A l'arrière, Yasmine s'endort sur l'épaule de Bart, torché depuis la première minute du film et surtout en mal d'amour. Il en profite donc pour ouvrir sa veste et la peloter avec vigueur. Que n'a-t-il pas fait le bougre ? Yasmine se réveille le regard dur, puis s'adoucit avant de rouler une pelle au profiteur. Euh ?! Vous avez bien lu (ou vu), mais ne vous en faîtes pas ce n'était qu'un rêve. Ah, ah, ah… argh ! Ce petit dérapage, tout à fait contrôlé par Kim Chapiron, n'est que le début d'une longue, trop longue liste de clichés sur la banlieue. Mais bien qu'un cliché sous-entende toujours une réalité, elle est ici détournée consciemment à des fins soi-disant divertissantes, mais qui se révèlent irresponsables, voire dangereuses. Ainsi, il n'est pas question de dégradation de la femme, mais d'annihilation totale. Triolisme façon « je te chauffe la place » (entendez « je la kène et je te la file »), parfum de lesbianisme, accouchement à la verticale sur le carrelage, bénédiction devant un sexe en érection… Mais le pire est aussi le plus insidieux.
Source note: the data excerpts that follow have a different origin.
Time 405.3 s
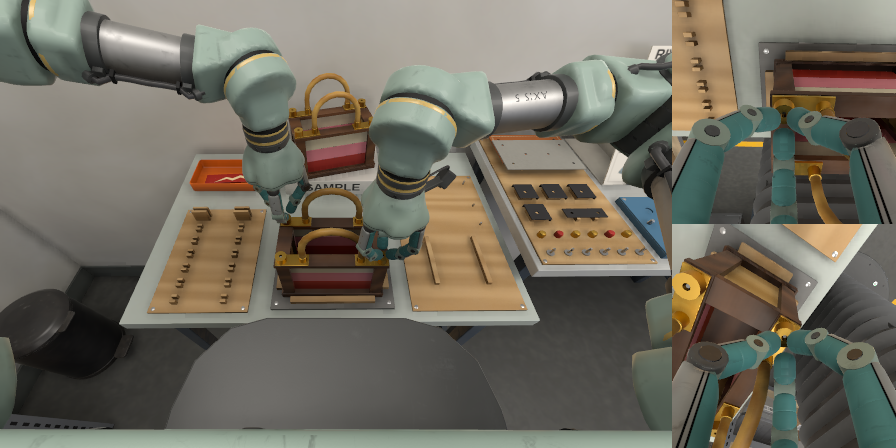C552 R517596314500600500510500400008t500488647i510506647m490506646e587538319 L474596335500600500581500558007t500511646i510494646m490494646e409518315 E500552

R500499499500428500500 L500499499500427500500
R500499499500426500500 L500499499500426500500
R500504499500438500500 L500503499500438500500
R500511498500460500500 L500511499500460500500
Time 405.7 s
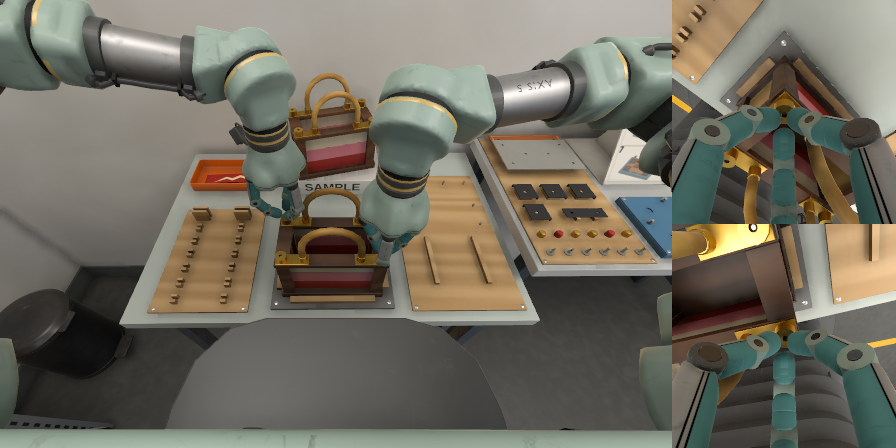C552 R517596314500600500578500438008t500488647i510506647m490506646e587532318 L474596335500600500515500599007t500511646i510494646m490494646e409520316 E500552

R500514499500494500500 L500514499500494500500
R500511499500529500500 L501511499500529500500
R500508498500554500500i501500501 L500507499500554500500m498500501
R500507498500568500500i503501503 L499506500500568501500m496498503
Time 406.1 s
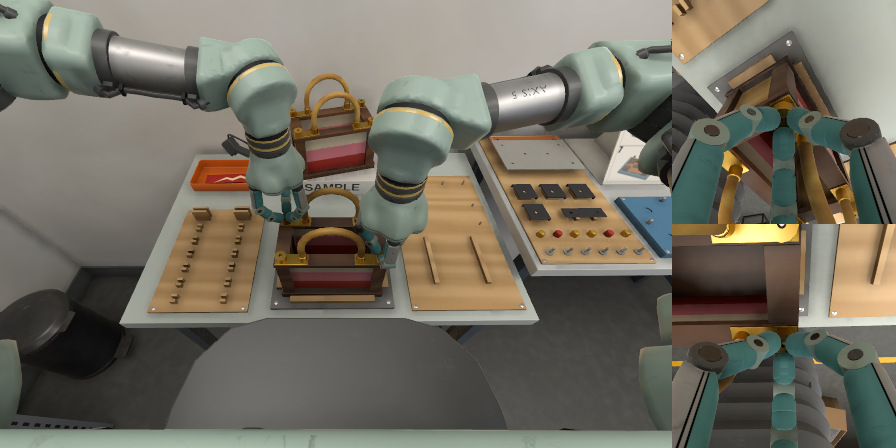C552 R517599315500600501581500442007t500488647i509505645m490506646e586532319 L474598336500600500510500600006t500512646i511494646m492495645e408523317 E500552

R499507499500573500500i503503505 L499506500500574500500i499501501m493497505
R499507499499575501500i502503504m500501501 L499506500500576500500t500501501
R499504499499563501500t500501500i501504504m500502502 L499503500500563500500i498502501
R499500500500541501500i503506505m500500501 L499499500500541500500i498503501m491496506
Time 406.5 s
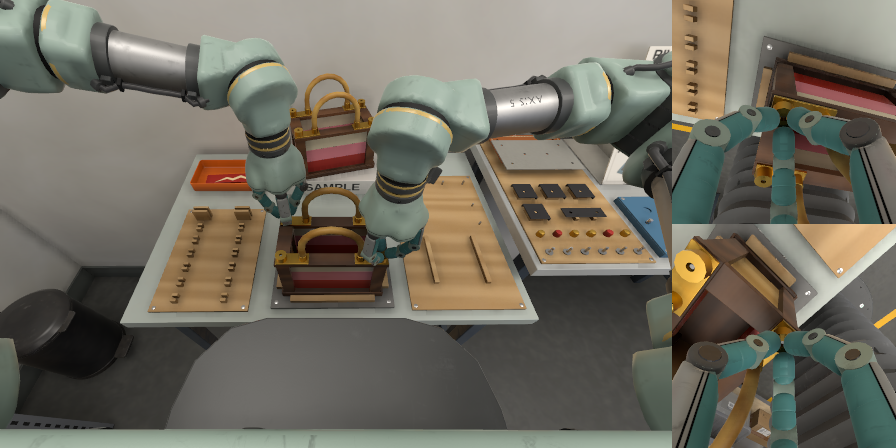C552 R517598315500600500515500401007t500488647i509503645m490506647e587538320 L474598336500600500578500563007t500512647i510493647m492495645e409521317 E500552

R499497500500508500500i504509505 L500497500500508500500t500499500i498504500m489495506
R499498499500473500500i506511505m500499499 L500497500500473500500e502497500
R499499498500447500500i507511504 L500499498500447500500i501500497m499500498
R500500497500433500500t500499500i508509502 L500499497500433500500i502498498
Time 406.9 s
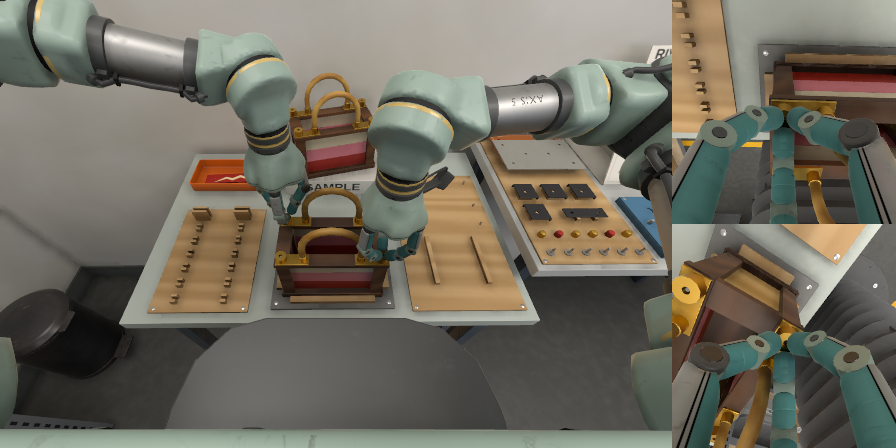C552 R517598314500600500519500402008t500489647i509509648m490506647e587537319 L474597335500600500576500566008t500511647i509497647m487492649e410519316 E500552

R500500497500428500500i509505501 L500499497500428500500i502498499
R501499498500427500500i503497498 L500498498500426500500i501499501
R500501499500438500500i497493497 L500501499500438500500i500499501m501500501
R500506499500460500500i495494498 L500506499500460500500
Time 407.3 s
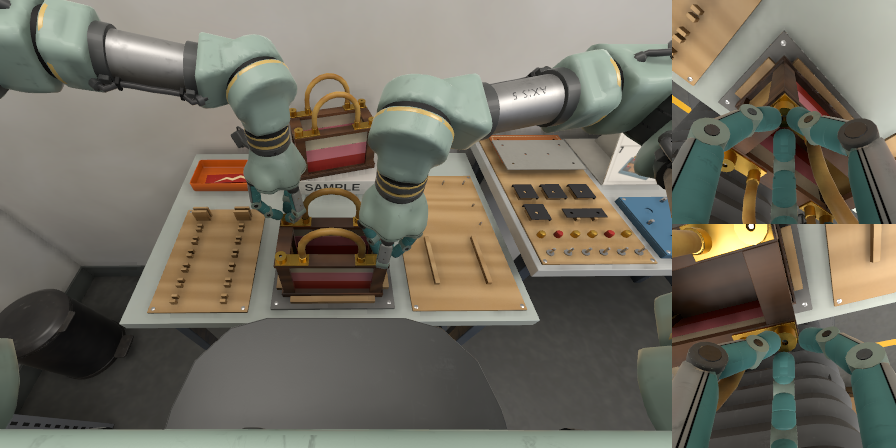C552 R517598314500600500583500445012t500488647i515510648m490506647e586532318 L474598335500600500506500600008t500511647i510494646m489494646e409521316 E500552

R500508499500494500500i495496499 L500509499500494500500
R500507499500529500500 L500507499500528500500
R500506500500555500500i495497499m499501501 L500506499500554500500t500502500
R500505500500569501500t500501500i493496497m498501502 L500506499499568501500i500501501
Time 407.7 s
Ainsi, lorsque l'un des garçons tente une approche, diplomatique ou non, la fille refuse toujours la première fois, pour mieux accepter celle d'après. Un comportement tellement répété dans le film, qu'il finit par être accepté comme tel. Et faire du personnage de Roxane Mesquida une méchante est la plus facile, la plus lâche des échappatoires, puisque ce constat vaut aussi pour Yasmine, la petite beurette.

 

Bien entendu, à cette misogynie exacerbée et assumée s'ajoute une violence latente. Perceptible dans certains comportements et dialogues (et pas si éloigné que cela de la réalité), elle prend une forme radicale lors des cinq dernières minutes, seule trace d'ailleurs de l'aspect survival vendu par la campagne d'affichage. Lors de la présentation du film à Gérardmer, Vincent Cassel employait plutôt les termes de « comédie qui peut faire peur ». Or le comique ne vient pas de situations mises en place ou d'un travail d'écriture quelconque. Les rires, car il y en a eus dans la salle et beaucoup, interviennent dès lors que les trois garçons se comportent… normalement. Injures, blagues machos, comportements égocentriques sont leur lot quotidien, et un peu (beaucoup) le nôtre aussi. Sauf qu'il y a le filtre du grand écran qui crée une distanciation, mais pas la bonne. Le portrait de ces jeunes de banlieue, misogynes et violents, n'entre pas dans la caricature, mais bien le fantasme, érigée de plus en modèle. Une nouvelle forme de loi du plus fort en quelque sorte, qui tire d'une réalité – la jungle urbaine – à la fois ses raisons et ici ses justifications. La soi-disant liberté de ton de Sheitan est au mieux une vaine provocation, au pire une irresponsabilité sociale. Et lorsque l'on apprend après coup que les fondateurs du collectif Kourtrajmé, Kim Chapiron et Romain Gavras, sont en fait respectivement les fils de Kiki Picasso et de Costa Gavras, la banlieue s'éloigne de plus en plus, et l'opportunisme pointe le bout de son nez. Sans pour autant remettre en question leur sincérité et leur appartenance à cette culture, il faut citer l'accroche du film « Seigneur, ne leur pardonnez pas car ils savent ce qu'ils font », joli pied de nez qui prend alors un tout autre sens.

 

Pendant la projection à Gérardmer, un spectateur s'est distingué d'entre tous par des rires gras et aux autres exultations avant de balancer pendant le générique de fin : « Mais qui a chié sur l'écran ?! » Au jeu du pour et contre, c'est peut-être la meilleure réaction à avoir.